Java application crashes with 'Segmentation fault'

Solution Verified - Updated

Environment

  • Red Hat JBoss Enterprise Application Platform (EAP)
  • Linux
  • CentOS
  • Red Hat Enterprise Linux (RHEL)
  • Sun/Oracle JDK

Issue

  • JBoss crashes with this error in the console output:

          run.sh: line 283: 19837 Segmentation fault      "$JAVA" $JAVA_OPTS -Djava.endorsed.dirs="$JBOSS_ENDORSED_DIRS" -classpath "$JBOSS_CLASSPATH" org.jboss.Main "$@"
    
  • We have serious problems since we migrated our production environment from EAP 4.3.0 to EAP 5.0.0 last night.

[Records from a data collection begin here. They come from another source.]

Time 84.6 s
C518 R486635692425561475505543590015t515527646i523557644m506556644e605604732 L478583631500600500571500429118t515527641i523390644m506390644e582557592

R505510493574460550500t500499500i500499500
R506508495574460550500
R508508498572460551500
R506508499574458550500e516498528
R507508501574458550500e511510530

One or two of our cluster-nodes are dying with following message in console.log:

          run.sh: line 283:  9076 
          Speicherzugriffsfehler 
           "$JAVA" $JAVA_OPTS -Djava.endorsed.dirs="$JBOSS_ENDORSED_DIRS" 
          -classpath "$JBOSS_CLASSPATH" org.jboss.Main "$@"
    
  • The following error in the Linux /var/log/messages file:

          kernel: java[17601]: segfault at 00000000498a2ca8 rip 00002aac2144459d rsp 00000000498a2c90 error 6
    
  • After one node in the cluster crashes, the other nodes crash in quick succession.

Resolution

  • See java.lang.StackOverflowError.

  • In some cases, this segmentation fault from StackOverflowErrors has been avoided by setting a stack size of 5120k or higher.  With these larger stacks, the actual error/stacktrace was printed instead of crashing with a seg fault.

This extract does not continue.